Devoted(96)
When the disposable phone rang, he knew who was calling, for only Haskell Ludlow had the number.
He took the call. “Life is good.”
“Life is complicated,” Haskell said.
“Tell me.”
“Our old friends in the pest-control service located that troublesome cockroach. Now they’re out of business.”
So the principals of Tragedy were dead. But they had found the cockroach, the hacker.
“Our new friends in pest control,” Haskell continued, “are ready to do the job.”
That would be Verbotski and the boys from Atropos.
“But the problem I’ve been dealing with,” Haskell said, “and the problem you’ve been dealing with have become the same problem.”
“How so?”
“You didn’t tell me that one of the ninety-three beat the big bang and hit the road.”
Shacket.
Dorian said. “You didn’t have a need to know. And how did you find out?”
“Yesterday, Mr. Ninety-three was a bad boy. You know how often he was a bad boy?”
“Twice,” Dorian said, referring to the murders of Painton Spader and the Klineman woman.
“Twice yesterday afternoon. But what you evidently don’t know is then he went to her house, made a scene, had to be restrained, but that didn’t work, and now he’s been bad twice again.”
Dorian pushed aside what remained of his breakfast. “Her house? Her who? Can we stop being too cute about this?”
“I don’t feel cute, actually.”
“No one can be listening, and if anyone is, he can’t know who the fuck we are.”
Still being half-cute, Haskell said, “You remember the guy who wanted to shit all over your archaea business?”
Jason Bookman.
“I remember.”
“His widow is in that town. Ninety-three has a thing for her. On the way to her house, he’s bad twice. Then he makes a try for her, ends up in bracelets, so he’s bad twice again and loose.”
“Why don’t I know about more than the first two he did? We own that jerkwater through our friendly AG. We’re supposed to be kept informed. This is supposed to be quashed, like it never happened.”
“That jerkwater isn’t Mayberry RFD, and apparently this particular khaki-ass bastard is a bad piece of work, wants to make himself a lawman star.”
A sludge of vitamin pills rose in Dorian’s throat. He swallowed hard and washed the resurgent wad down with a kale smoothie.
He said, “I’ll break that fucker down to dogcatcher. But I still don’t get how our two problems are one.”
“Our pest-control friends, the ones who aren’t in business anymore, they tracked the hacker to source. The widow.”
“Are you shitting me?”
“Somehow she got the Gordius ID and your Tragedy password, and she’s putting together a case.”
“The ungrateful bitch,” Dorian said.
“Maybe you should have let her have that block of shares.”

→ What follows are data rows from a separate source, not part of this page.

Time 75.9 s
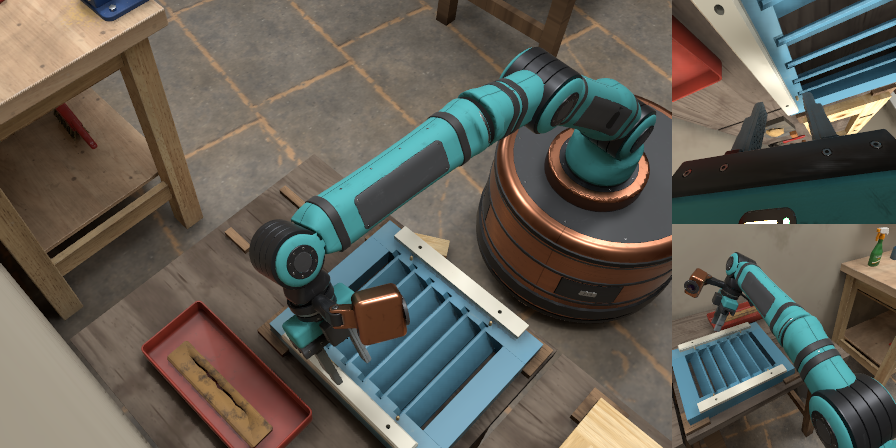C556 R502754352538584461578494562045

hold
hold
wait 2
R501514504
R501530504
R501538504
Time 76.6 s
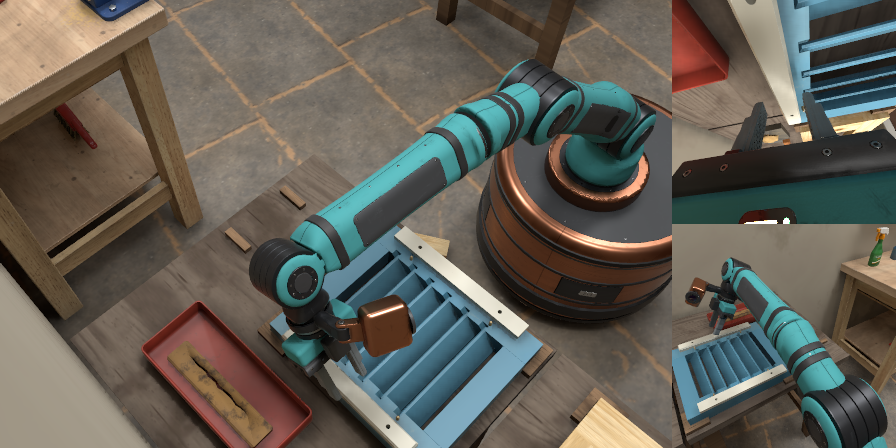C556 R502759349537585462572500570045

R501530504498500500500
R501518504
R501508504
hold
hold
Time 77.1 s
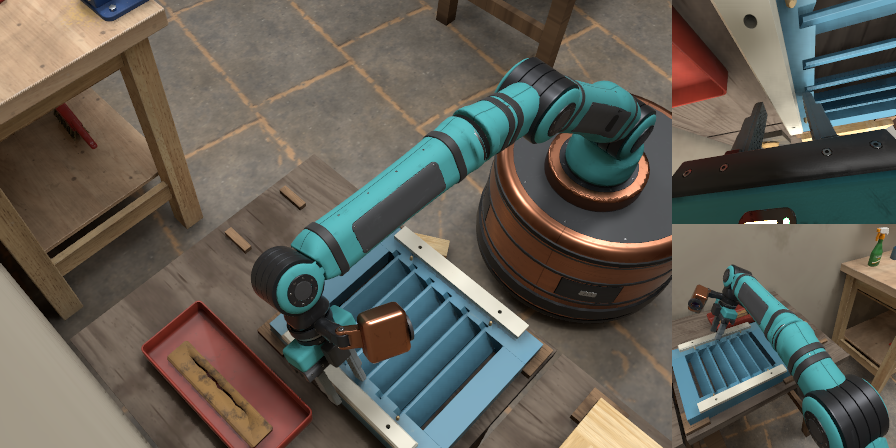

“By my calculations the option wasn’t vested yet. I’m not fucking Santa Claus. What’s holding you up from finishing the job?”
“The future dogcatcher is providing her with protection in case your bad boy comes back. Six men. They need to stand down, go away and eat some doughnuts.”
“I’ll get right on it. And what about Mr. Ninety-three?”
“He beheaded some hapless sonofabitch, jacked his pickup, a fancy hot-rod truck, easy to spot. So now they figure he’s long gone from that area, although they don’t want to take a chance with the widow. Something totally X-Files is going on with this guy. You have any idea what?”
Staring at the congealing eggs and avocados and crabmeat on his breakfast plate, Dorian said, “No. I don’t. Not a clue.”
104
Sheriff Hayden Eckman retreated to his residence on Sierra Way, the nicest street in Pinehaven.
The house provided ample space for a single man, was pleasantly furnished, included all the latest appliances, but the sheriff was not proud of it. Because he’d known that one day he would live in a much larger, much grander home, this place embarrassed him, not for any inadequacy in it, but because when eventually he achieved the status he deserved, he would not be able to say that he’d always lived at such a pinnacle, had always been among the elite. To a degree roots could be faked, the past papered over with lies, but some people would remember it was here that the great man had once lived, when he’d worn a uniform and been far too close to common.
Now he had to cope with the recognition that perhaps this was the grandest residence he would ever know. Which was so unfair. He had done everything right. He used his law degree to promote himself into the role of sheriff and salted the department with loyalists who were supposed to make sure everything occurring in Pinehaven County law enforcement would redound to his credit, even to his glory. He networked assiduously with leaders in adjacent counties and in Sacramento. He used far less campaign funds for personal expenses than he would have liked. He had $300,000 in cash, taken from Shacket’s Dodge Demon, when he could have been greedy and taken the other $100,000 that he had left in the car. And in spite of doing everything right, he now stood on the brink of disaster, ruin.